Garter snakes have a mild venom in their saliva, which may be toxic to the amphibians and other small animals that they prey upon. For humans, a bite is not dangerous, and many handlers can attest to garter snakes gently biting in protest when held or restrained; these bites do not often break the skin, given the garter snake's smaller size, but may cause slight itching, burning, and/or swelling at the location of the bite. However, it is more likely that, prior to expending their energy through biting, garter snakes will secrete a foul-smelling fluid ("musk", "musking", "skunking") from postanal glands.

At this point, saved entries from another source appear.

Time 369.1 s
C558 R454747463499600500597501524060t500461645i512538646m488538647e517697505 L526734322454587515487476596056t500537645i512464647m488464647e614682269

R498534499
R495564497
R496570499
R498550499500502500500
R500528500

Common garter snakes are resistant to naturally occurring poisons in their prey, such as that of the American toad and rough-skinned newt, the latter of which can kill a human if ingested. Garter snakes (in addition to their own mildly venomous saliva) have the ability to retain poisons from their consumed amphibian prey, thus making them poisonous and deterring any would-be predators.

The common garter snake uses toxicity for both offense and defense. On the offensive side, the snake's venom can be toxic to some of its smaller prey, such as mice and other rodents. On the defensive side, the snake uses its resistance to toxicity to provide an important antipredator capability. A study on the evolutionary development of resistance of tetrodotoxin compared two populations of Thamnophis and then tested inside a population of T. sirtalis. Those that were exposed to and lived in the same environment as the newts (Taricha granulosa) or rough-skinned newt, that produce tetrodotoxin when eaten were more immune to the toxin (see figure).It seems that the two species were in an evolutionary arms race.

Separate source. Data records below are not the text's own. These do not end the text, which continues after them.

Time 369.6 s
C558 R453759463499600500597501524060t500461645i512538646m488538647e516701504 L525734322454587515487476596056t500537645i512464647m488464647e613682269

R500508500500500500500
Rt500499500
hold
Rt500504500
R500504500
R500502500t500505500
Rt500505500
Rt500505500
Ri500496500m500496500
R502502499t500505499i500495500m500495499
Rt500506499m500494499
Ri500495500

While resistance to tetrodotoxin is beneficial in acquiring newt prey, costs are associated with it as well. Consuming the toxin can lead to reduced speed and sometimes no movement for extended periods of time, along with impaired thermoregulation. The antipredator display that this species uses demonstrates the idea of an "arms race" between different species and their antipredator displays. Along the entire geographical interaction of T. granulosa and T. sirtalis, patches occur that correspond to strong coevolution, as well as weak or absent coevolution. Populations of T. sirtalis that do not live in areas that contain T. granulosa contain the lowest levels of tetrodotoxin resistance, while those that do live in the same area have the highest levels of tetrodotoxin resistance. In populations where tetrodotoxin is absent in T. granulosa, resistance in T. sirtalis is selected against because the mutation causes lower average population fitness. This helps maintain polymorphism within garter snake populations.

==Habitat==
The habitat of the common garter snake ranges from forests, fields, and prairies to streams, wetlands, meadows, marshes, and ponds, and it is often found near water. Depending on the subspecies, the common garter snake can be found as far south the southernmost tip of Florida in the United States and as far north as the southernmost tip of the Northwest Territories in Canada. It is found at altitudes from sea level to mountains.

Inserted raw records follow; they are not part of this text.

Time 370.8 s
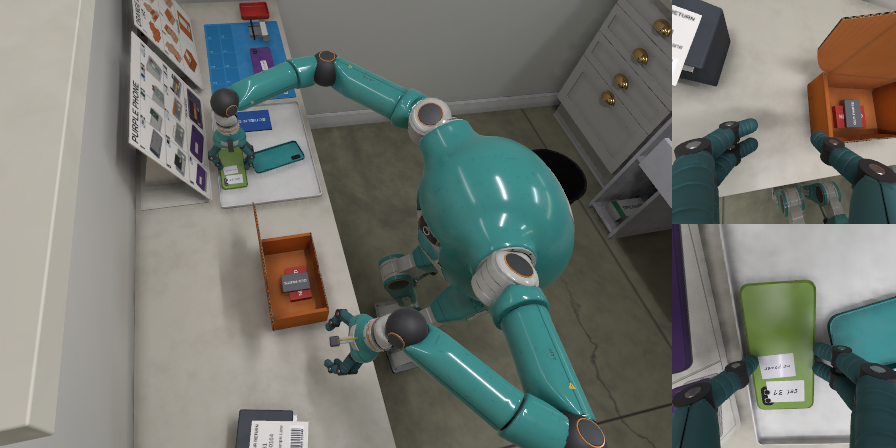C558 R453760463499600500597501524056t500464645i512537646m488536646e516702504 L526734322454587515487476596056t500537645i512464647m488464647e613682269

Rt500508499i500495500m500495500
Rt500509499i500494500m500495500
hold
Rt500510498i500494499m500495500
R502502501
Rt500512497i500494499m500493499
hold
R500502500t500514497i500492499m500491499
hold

==Behavior and life history==
The common garter snake is a diurnal snake. In summer, it is most active in the morning and late afternoon; in cooler seasons or climates, it restricts its activity to the warm afternoons.

In warmer southern areas, the snake is active year-round; otherwise, it sleeps in common dens, sometimes in great numbers. On warm winter afternoons, some snakes have been observed emerging from their hibernacula to bask in the sun.

===Antipredatory displays===
Garter snakes exhibit many different behaviors to ward off predators. Garter snakes exhibit a greater variety of body postures than other snakes. Under selection by predation, these snakes have developed postural responses that are highly variable and heritable. These are highly variable even within a single population. Different postures indicate whether the snake is preparing to flee, fight, or protect itself. Different biological factors such as body temperature and sex also influence whether the snake exhibits certain antipredatory behaviors.

The warmer the temperature of a garter snake, the more likely the snake is to flee a predator; a snake with a cooler body temperature is more likely to remain stationary or attack. Male garter snakes are also more likely to flee. Garter snakes that exhibit more aggressive antipredatory displays tend to also be fast and have high stamina. However, the reason for this correlation is unknown.

The first response of the snake to a predator is often a bluff. When the snake was teased with a finger under laboratory conditions, the snake reacted aggressively, but once touched, it became passive. This may be because the snake is disinclined to attack an organism it sees as larger than itself. Garter snakes do not exhibit mimicry or aposematic coloration; relying on cryptic coloration for protection, they will freeze until they know they are spotted, then attempt a stealthy departure.

The decision of a juvenile garter snake to attack a predator can be affected by whether the snake has just eaten or not. Snakes that have just eaten are more likely to strike a predator or stimulus than snakes that do not have a full stomach. Snakes that have just eaten a large animal are less mobile.

Another factor that controls the antipredatory response of the garter snake is where on its body the snake is attacked. Many birds and mammals prefer to attack the head of the snake. Garter snakes are more likely to hide their heads and move their tails back and forth when being attacked close to the head. Snakes that are attacked in the middles of their bodies are more likely to flee or exhibit open-mouthed warning reactions.

Age may be another factor that contributes to antipredatory responses. As garter snakes mature, the length of time for which they can engage in physical activity at 25 °C increases. Juvenile snakes can only be physically active for 3–5 minutes. Adult snakes can be physically active for up to 25 minutes. This is mostly due to aerobic energy production; pulmonary aeration increases up to three times in adult garter snakes when compared to juveniles. The quick fatigue of the juveniles limits the habitats they can live in, as well as their food sources. It also affects the antipredator response of both juvenile and adult garter snakes; without sufficient energy production, the snake cannot effect an antipredatory response.

===Reproduction===
Generally, populations include far more males than females, so during mating season, they form "mating balls", in which one or two females are completely swamped by ten or more males. Sometimes a male snake mates with a female before hibernation, and the female stores the sperm internally until spring, when she allows her eggs to be fertilized. If she mates again in the spring, the fall sperm degenerate and the spring sperm fertilize her eggs. The females may give birth ovoviviparously to 12 to 40 young from July through October.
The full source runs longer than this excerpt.